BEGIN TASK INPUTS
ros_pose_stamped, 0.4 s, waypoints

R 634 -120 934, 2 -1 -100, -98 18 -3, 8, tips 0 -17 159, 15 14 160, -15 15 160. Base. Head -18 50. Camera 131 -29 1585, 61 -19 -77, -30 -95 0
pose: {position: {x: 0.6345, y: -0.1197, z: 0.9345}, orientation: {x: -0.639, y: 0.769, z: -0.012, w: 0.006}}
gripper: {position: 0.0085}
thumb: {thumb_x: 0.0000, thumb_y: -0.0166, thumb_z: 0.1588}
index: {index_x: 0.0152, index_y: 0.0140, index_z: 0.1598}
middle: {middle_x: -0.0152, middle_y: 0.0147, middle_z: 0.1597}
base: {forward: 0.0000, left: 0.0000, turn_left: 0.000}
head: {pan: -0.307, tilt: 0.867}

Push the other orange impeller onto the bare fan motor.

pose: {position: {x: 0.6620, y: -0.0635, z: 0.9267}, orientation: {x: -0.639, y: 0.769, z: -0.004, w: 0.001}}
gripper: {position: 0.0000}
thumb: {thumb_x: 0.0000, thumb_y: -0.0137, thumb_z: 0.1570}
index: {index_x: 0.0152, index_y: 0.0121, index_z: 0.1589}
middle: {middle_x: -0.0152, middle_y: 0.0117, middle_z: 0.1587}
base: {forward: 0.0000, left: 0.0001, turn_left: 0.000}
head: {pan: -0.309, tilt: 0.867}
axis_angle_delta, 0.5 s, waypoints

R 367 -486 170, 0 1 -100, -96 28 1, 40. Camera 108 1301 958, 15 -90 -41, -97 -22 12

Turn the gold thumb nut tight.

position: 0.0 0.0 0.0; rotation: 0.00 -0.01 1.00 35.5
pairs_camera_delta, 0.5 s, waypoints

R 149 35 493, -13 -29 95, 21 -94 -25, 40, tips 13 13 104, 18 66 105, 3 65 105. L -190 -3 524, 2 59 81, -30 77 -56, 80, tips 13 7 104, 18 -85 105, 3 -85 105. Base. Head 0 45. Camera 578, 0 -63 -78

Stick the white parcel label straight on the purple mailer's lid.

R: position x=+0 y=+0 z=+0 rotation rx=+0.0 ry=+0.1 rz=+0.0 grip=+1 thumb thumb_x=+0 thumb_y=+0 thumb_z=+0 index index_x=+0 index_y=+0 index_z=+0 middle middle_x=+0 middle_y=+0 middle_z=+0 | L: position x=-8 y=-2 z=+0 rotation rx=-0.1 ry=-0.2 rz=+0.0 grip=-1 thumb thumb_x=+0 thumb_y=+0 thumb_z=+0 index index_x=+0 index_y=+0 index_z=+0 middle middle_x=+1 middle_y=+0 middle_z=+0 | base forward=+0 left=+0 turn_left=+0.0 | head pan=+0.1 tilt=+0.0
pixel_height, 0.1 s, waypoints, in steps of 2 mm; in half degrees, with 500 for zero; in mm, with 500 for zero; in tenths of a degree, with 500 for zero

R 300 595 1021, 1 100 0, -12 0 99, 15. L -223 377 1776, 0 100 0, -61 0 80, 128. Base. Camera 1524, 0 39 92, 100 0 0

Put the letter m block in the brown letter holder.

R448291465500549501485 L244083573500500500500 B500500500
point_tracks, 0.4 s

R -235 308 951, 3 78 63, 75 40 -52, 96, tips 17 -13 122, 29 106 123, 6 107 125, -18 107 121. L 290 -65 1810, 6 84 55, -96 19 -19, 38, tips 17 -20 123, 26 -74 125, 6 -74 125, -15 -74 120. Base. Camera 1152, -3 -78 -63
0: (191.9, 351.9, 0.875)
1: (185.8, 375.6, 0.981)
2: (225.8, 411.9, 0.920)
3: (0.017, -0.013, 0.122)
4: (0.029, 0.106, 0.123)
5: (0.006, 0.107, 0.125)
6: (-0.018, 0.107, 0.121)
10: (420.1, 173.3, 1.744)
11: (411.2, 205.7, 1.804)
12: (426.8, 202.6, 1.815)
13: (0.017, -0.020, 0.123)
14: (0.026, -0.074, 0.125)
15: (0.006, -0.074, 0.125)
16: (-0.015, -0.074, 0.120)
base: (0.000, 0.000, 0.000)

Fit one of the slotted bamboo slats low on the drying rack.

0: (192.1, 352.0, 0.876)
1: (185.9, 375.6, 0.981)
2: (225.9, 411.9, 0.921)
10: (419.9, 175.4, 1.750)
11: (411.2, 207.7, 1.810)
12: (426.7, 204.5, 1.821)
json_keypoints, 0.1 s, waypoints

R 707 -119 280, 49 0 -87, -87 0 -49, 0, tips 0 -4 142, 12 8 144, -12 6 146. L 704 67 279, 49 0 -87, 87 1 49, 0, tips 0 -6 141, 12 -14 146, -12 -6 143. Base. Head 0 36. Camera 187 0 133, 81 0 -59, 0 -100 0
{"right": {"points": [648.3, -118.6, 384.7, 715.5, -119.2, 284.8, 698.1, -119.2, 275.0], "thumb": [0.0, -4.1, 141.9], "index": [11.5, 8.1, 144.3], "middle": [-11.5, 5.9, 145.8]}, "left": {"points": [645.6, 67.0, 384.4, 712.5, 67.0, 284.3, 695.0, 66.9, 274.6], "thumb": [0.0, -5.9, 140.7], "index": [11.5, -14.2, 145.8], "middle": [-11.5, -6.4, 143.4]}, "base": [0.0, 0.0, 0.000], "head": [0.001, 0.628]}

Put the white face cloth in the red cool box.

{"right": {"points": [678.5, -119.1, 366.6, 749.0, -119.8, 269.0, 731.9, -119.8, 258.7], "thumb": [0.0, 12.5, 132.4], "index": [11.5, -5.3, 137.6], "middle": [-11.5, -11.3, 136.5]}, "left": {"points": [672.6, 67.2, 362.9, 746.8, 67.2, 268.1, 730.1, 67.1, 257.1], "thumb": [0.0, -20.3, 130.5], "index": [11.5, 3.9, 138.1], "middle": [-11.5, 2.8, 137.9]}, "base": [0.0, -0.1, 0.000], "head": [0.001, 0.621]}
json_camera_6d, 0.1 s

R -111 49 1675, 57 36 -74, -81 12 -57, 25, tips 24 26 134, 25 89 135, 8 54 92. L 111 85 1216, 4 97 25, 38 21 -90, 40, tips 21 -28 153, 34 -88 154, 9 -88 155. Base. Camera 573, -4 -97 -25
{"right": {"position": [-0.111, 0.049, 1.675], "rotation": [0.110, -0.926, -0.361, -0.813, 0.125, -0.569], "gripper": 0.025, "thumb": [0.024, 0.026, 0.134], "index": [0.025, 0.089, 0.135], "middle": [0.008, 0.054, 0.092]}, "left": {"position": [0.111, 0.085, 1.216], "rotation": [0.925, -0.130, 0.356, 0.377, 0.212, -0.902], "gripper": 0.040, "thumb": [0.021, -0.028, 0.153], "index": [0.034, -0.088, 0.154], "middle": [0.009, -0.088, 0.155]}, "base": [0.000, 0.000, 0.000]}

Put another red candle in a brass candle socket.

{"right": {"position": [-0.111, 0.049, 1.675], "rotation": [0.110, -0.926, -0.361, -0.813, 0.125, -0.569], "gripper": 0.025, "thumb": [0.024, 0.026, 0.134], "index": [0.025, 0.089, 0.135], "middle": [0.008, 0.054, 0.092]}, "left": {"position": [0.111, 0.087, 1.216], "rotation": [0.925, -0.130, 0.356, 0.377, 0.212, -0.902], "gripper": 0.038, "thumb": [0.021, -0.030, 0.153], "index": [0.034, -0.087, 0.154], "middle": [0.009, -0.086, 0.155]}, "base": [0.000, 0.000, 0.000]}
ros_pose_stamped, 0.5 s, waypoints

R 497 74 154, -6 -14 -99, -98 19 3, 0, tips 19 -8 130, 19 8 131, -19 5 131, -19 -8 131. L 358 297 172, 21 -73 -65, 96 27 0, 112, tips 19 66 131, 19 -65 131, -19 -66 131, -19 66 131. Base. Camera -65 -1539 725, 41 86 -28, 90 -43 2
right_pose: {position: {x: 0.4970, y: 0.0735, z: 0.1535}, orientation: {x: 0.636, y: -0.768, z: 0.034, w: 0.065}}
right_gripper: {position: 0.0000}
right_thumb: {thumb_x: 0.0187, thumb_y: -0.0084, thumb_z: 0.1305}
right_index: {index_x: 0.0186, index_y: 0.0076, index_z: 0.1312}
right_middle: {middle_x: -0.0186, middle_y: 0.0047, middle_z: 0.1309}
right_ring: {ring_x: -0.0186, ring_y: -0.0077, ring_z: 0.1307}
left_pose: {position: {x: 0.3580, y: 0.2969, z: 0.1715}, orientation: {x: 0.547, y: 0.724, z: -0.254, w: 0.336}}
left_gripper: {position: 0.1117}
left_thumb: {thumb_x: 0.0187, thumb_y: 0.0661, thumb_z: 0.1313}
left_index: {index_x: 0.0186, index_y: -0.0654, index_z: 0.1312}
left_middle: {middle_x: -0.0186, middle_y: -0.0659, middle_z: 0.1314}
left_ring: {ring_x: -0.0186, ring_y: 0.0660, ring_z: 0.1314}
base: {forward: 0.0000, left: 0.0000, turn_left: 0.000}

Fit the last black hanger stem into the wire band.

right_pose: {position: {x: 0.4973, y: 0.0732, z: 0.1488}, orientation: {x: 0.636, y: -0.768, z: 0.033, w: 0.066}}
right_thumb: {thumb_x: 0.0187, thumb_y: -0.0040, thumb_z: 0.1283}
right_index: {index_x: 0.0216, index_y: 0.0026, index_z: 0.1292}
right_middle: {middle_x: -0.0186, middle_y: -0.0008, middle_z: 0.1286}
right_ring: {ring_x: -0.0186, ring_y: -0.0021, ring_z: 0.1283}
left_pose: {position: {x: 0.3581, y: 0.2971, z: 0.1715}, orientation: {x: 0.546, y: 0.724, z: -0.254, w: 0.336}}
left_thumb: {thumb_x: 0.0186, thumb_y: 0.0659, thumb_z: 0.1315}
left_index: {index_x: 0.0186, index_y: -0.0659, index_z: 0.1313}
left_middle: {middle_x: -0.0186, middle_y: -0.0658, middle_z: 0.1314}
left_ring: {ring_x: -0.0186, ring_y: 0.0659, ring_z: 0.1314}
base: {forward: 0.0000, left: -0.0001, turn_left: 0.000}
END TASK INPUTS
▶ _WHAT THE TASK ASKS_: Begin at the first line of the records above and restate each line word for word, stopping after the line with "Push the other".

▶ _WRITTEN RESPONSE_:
ros_pose_stamped, 0.4 s, waypoints

R 634 -120 934, 2 -1 -100, -98 18 -3, 8, tips 0 -17 159, 15 14 160, -15 15 160. Base. Head -18 50. Camera 131 -29 1585, 61 -19 -77, -30 -95 0
pose: {position: {x: 0.6345, y: -0.1197, z: 0.9345}, orientation: {x: -0.639, y: 0.769, z: -0.012, w: 0.006}}
gripper: {position: 0.0085}
thumb: {thumb_x: 0.0000, thumb_y: -0.0166, thumb_z: 0.1588}
index: {index_x: 0.0152, index_y: 0.0140, index_z: 0.1598}
middle: {middle_x: -0.0152, middle_y: 0.0147, middle_z: 0.1597}
base: {forward: 0.0000, left: 0.0000, turn_left: 0.000}
head: {pan: -0.307, tilt: 0.867}

Push the other orange impeller onto the bare fan motor.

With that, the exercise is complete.